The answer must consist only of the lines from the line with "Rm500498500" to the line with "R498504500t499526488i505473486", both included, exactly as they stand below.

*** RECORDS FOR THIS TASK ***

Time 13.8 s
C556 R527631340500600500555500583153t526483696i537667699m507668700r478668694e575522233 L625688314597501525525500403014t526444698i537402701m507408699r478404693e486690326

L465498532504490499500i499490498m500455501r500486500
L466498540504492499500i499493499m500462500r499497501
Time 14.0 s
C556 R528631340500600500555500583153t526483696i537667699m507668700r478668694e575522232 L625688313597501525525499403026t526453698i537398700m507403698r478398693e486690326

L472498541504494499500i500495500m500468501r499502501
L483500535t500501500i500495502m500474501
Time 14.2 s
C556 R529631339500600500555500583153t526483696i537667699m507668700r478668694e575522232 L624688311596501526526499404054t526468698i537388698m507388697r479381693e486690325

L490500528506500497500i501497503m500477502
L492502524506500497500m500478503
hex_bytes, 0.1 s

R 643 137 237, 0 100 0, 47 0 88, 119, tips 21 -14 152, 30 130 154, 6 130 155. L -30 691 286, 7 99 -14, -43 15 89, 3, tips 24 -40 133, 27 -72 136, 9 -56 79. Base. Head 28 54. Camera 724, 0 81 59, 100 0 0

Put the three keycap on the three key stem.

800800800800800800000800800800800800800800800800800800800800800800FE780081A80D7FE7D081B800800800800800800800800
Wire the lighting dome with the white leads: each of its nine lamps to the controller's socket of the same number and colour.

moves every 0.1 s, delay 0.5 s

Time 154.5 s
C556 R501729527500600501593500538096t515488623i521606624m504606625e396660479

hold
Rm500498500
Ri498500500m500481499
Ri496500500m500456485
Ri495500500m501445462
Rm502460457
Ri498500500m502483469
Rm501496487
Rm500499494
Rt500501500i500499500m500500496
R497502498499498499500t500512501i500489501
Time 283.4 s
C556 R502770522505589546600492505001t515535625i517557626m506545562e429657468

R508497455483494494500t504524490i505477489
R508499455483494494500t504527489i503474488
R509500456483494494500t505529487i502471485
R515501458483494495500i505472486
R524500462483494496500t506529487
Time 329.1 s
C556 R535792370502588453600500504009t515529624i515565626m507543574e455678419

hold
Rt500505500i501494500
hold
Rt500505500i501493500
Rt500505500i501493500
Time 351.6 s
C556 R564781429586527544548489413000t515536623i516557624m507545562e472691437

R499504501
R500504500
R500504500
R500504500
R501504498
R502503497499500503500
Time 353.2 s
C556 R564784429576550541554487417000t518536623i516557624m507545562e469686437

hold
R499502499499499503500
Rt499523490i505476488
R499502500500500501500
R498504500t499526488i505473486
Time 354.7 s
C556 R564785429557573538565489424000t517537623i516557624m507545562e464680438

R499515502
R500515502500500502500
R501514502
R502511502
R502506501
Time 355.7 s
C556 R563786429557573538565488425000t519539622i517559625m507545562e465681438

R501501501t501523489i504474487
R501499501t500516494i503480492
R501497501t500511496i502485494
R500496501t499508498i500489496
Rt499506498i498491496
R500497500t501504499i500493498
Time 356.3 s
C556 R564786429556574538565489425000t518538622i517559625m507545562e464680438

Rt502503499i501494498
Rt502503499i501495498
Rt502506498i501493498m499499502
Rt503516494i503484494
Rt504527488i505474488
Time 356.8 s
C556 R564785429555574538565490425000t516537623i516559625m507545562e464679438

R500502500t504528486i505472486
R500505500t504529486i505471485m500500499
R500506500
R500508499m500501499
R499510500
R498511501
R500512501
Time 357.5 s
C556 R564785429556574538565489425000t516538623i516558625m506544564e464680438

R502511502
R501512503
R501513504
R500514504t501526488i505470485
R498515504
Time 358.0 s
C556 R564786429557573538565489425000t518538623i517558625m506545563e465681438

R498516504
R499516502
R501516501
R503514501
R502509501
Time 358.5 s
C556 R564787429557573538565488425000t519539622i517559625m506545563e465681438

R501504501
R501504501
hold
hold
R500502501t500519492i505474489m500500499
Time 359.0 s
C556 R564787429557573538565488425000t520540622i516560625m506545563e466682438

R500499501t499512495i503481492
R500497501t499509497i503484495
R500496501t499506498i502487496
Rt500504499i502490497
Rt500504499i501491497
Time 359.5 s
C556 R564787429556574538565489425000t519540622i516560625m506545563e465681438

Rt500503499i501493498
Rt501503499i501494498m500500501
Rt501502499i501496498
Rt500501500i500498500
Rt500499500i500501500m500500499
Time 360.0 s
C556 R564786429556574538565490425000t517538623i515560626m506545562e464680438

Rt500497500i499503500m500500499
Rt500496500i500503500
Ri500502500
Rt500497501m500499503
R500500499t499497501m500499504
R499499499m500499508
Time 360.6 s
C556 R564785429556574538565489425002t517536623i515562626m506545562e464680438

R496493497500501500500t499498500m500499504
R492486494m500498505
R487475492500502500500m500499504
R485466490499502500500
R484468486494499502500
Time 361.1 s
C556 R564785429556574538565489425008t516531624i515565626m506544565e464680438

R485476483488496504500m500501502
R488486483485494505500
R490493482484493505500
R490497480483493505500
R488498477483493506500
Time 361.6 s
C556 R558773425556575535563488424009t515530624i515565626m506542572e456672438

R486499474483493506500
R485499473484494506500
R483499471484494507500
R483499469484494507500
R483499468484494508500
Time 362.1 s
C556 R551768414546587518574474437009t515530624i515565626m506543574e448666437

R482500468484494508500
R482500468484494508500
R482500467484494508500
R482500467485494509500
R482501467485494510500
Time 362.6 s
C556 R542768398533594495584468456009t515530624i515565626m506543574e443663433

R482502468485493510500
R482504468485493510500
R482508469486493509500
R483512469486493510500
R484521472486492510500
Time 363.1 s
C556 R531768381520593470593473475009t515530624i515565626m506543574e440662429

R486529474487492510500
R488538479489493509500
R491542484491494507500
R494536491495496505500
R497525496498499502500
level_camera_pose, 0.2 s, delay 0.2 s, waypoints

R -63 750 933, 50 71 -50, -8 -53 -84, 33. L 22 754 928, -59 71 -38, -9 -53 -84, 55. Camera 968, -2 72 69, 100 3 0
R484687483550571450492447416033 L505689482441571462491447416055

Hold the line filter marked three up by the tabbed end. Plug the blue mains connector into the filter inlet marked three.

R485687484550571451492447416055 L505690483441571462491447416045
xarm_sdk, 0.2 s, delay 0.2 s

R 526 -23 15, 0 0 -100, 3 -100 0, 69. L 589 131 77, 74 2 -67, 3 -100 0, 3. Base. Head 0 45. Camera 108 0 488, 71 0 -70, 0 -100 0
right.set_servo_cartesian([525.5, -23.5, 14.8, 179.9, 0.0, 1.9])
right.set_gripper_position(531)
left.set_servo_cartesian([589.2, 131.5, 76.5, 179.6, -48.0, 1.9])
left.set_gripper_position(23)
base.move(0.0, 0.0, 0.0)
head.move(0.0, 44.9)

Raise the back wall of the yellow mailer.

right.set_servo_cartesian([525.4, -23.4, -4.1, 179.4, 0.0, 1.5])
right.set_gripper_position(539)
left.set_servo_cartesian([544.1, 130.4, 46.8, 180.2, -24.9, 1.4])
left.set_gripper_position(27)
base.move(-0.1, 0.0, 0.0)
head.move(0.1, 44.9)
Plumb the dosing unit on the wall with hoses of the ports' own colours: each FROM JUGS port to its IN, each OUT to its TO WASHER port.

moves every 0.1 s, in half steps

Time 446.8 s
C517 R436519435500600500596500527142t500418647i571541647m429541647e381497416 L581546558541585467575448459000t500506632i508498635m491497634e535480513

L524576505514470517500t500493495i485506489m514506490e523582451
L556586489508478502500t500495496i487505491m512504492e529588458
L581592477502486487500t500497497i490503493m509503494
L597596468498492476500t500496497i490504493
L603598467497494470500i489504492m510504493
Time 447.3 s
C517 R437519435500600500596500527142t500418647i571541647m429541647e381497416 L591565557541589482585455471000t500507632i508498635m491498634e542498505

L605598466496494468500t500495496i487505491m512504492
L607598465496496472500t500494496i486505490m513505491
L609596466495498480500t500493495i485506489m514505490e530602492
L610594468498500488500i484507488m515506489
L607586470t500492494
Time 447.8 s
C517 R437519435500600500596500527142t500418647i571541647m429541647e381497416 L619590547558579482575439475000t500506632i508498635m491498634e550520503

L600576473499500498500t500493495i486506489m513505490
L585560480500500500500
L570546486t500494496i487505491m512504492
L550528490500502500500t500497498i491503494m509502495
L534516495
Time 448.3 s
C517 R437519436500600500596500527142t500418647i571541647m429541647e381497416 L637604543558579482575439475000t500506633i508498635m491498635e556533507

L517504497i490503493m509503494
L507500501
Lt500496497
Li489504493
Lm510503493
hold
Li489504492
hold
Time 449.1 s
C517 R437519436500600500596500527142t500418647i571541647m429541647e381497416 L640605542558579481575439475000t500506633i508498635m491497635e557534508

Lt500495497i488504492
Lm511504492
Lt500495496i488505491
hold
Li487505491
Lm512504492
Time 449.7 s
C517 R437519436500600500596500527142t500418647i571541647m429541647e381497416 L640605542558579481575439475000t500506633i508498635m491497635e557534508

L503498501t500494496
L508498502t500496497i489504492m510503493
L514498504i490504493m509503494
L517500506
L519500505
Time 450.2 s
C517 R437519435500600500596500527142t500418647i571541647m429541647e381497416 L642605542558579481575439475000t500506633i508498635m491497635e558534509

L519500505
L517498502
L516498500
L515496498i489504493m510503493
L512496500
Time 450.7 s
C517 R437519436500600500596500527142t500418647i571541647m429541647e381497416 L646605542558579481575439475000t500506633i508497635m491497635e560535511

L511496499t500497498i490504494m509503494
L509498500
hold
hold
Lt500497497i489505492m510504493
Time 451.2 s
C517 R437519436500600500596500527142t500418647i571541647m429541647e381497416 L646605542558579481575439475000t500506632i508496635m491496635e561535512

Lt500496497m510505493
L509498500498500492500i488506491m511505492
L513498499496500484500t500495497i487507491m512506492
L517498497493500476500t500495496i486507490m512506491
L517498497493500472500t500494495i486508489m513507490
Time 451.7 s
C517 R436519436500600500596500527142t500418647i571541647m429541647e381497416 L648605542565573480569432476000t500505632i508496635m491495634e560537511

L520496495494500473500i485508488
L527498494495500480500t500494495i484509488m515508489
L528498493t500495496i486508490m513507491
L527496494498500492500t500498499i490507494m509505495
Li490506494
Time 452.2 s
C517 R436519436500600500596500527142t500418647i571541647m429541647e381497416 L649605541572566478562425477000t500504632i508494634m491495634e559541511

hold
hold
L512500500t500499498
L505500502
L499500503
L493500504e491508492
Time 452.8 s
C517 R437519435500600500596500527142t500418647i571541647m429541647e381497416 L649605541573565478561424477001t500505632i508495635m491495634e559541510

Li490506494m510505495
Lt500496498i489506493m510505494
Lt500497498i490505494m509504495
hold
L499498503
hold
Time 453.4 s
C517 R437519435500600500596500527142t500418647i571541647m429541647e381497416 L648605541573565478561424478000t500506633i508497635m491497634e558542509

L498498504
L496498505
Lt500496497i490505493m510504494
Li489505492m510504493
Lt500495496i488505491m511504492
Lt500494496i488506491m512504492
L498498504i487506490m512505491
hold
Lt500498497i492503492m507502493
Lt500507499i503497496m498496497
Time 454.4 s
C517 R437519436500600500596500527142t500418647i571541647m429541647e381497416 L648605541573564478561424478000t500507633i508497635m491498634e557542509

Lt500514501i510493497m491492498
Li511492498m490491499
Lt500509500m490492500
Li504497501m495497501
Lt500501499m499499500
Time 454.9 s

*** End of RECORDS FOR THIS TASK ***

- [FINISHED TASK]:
Rm500498500
Ri498500500m500481499
Ri496500500m500456485
Ri495500500m501445462
Rm502460457
Ri498500500m502483469
Rm501496487
Rm500499494
Rt500501500i500499500m500500496
R497502498499498499500t500512501i500489501
Time 283.4 s
C556 R502770522505589546600492505001t515535625i517557626m506545562e429657468

R508497455483494494500t504524490i505477489
R508499455483494494500t504527489i503474488
R509500456483494494500t505529487i502471485
R515501458483494495500i505472486
R524500462483494496500t506529487
Time 329.1 s
C556 R535792370502588453600500504009t515529624i515565626m507543574e455678419

hold
Rt500505500i501494500
hold
Rt500505500i501493500
Rt500505500i501493500
Time 351.6 s
C556 R564781429586527544548489413000t515536623i516557624m507545562e472691437

R499504501
R500504500
R500504500
R500504500
R501504498
R502503497499500503500
Time 353.2 s
C556 R564784429576550541554487417000t518536623i516557624m507545562e469686437

hold
R499502499499499503500
Rt499523490i505476488
R499502500500500501500
R498504500t499526488i505473486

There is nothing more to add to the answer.